There is a woman in my office who has hated me for reasons unknown for the last five and a half years. If you've ever hated someone you have to see practically every day for that amount of time, you know it can't be easy. You could argue that maybe she doesn't "hate" me, maybe she's just been really deep in thought or had "a lot on her plate" for five and a half years, but it's a lie.
She hates me. I know this because she did not hate me the first six months I worked at my job. She was really nice to me, invited me to breakfast meetings and pizza parties she was having for her research assistants, would actually exchange pleasantries with me. But not anymore, not anymore since November 2008
This woman whom has hated me all this time has four names. Her first name is a singular name made up of two names, like my grandmother, Norma Jo, or author Louisa May Alcott. Her last name has a hyphen, like Winter Olympian Noelle Pikus-Pace or actress Catherine Zeta-Jones. (This distinction has little to do with the rest of the post, but I felt it was important to explain the title and how I'll refer to her.)
I have a myriad of responsibilities in my job. My email signature is like 10 lines long. I do some administrative things for The Four-Named Woman, though she doesn't admit it. Any time she needs something to be done by me, she gives it to my co-worker Rebecca. If she wants something done a certain way she does not let me know, either by face-to-face conversation, email, a note left in my box or on my desk, telegram, Morse code, or smoke signals. I am not telepathic; I cannot tell when she wants something done a different or specific way unless she communicates that to me.
Today she went so far as to delete my email from a "reply to all" response which I had previously been CC'd on.
And I wondered (channeling my inner Carrie Bradshaw) how much time and effort it must take for her to go out of her way to avoid me, to delete my email from a reply, to ignore me and create a middleman when she needs me to do something.
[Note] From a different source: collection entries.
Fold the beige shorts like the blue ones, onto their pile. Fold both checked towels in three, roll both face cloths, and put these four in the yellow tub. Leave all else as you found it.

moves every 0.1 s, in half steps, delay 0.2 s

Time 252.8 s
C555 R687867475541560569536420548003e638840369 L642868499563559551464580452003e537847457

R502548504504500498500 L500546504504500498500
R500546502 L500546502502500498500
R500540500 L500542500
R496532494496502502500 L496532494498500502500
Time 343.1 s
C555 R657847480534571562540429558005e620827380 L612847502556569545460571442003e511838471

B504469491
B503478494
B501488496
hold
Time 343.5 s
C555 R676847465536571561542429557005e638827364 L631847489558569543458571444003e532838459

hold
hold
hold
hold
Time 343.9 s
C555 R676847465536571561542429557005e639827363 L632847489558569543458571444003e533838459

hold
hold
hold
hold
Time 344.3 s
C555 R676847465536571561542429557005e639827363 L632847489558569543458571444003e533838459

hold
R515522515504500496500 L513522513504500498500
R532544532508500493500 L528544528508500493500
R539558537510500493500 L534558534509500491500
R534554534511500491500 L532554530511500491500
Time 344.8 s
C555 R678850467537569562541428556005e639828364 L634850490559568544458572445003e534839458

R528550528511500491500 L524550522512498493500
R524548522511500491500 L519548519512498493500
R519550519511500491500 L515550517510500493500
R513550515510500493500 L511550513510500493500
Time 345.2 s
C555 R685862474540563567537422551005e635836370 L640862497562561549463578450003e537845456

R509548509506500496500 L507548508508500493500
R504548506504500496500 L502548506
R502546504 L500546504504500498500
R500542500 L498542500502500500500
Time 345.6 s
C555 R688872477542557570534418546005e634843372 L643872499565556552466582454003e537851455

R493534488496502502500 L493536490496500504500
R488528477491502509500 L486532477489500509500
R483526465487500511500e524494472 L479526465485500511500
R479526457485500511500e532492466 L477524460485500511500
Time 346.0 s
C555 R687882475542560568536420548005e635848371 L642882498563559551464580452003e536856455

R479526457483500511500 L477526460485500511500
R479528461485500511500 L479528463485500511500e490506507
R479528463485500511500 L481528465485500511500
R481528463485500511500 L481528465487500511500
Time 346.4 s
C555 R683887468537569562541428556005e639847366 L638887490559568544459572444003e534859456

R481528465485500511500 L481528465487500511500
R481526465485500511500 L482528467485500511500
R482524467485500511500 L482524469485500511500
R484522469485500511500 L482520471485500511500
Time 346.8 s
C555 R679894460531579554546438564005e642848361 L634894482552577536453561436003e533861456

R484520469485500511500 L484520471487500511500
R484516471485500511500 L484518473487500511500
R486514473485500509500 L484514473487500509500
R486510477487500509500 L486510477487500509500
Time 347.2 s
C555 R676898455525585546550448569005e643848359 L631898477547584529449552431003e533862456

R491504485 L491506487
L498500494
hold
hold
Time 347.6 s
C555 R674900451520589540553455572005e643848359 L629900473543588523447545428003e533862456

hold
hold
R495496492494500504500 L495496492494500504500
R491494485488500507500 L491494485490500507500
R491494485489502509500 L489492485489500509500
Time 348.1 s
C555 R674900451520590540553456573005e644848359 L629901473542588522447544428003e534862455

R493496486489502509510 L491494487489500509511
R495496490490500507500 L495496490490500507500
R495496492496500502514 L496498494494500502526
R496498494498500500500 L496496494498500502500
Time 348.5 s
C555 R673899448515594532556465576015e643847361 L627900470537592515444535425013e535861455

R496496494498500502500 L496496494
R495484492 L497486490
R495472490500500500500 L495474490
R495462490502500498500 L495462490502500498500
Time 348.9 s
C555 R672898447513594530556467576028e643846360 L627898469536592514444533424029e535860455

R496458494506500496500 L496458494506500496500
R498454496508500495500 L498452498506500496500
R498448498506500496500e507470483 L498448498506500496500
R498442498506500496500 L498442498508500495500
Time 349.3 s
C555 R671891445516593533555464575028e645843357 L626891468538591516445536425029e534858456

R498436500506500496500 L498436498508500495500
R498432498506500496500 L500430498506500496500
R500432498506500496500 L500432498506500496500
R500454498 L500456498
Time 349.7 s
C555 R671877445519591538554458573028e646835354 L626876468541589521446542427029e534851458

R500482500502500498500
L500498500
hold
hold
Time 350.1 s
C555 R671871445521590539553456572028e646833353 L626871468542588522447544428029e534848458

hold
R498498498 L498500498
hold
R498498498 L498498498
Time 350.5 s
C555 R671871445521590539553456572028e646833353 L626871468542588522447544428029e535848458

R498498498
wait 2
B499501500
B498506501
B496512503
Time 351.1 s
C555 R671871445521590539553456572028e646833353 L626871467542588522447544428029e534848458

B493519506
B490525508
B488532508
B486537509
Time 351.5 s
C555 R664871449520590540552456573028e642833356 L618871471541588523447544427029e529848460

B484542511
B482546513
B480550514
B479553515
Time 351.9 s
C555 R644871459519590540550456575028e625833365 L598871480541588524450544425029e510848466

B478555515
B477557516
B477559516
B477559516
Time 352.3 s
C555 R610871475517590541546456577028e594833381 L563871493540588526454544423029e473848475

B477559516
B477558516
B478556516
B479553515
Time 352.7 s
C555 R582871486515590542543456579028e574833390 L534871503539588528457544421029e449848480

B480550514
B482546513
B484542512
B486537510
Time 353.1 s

Isn't it exhausting to hate someone for five and a half years?
It takes so much more effort to hate someone than it does to even tolerate them, let alone like them. Maybe that's why the world feels so tired, because of all the hate and animosity that consumes its space. I think the Sixties slogan "Make Love Not War" was really onto something. Of course, you can preach love and friendship and tolerance all you want, but it takes seven billion people willing to love each other and tolerate each other to make it a reality.
Maybe it starts with one. Maybe I tried for a year with The Woman with Four Names to "kill her with kindness" but her hard candy-coating shell was uncrackable. But I gave it my best effort, and perhaps that's all the "love not war" mantra can ask.
Because I avoid confrontation like I avoid any infectious disease, I let it go. And for most of the time, or some of the time depending on the week, I go along with it and it rolls off my back like droplets of salt water when I walk our of the ocean.
Today was a different story, obviously, because it inspired me to forgo my previous subject and write this little rant. The following quote from Mean Girls went through my head after I was forwarded the Four-Named Woman's aforementioned reply: "Why should Caesar get to stomp around like a giant while the rest of us try not to get smushed under his big feet? What's so great about Caesar? Hm? Brutus is just as cute as Caesar. Brutus is just as smart as Caesar... And when did it become okay for one person to be the boss of everybody, huh? Because that's not what Rome is about. We should totally just STAB CAESAR!"
Don't worry, I'm not going to go postal at work because of this one woman. Going postal isn't exactly my jam. I'm not even going to go complain to my boss about her because this isn't grade school. I'm going to allow myself to be irritated by her until I finish writing this, then I'm going to take a deep breath and repeat a "Serenity Now" or two, and move on.
She's not all bad. When my kidney rejected she donated something like 100 hours of her vacation time so I could get paid while I was on medical leave. Granted, she'd gone from hourly to salary and couldn't use it anymore, but still. She didn't have to, and she did.
Deep breath.
Serenity now.
Deep breath.
Serenity now.
Moving on....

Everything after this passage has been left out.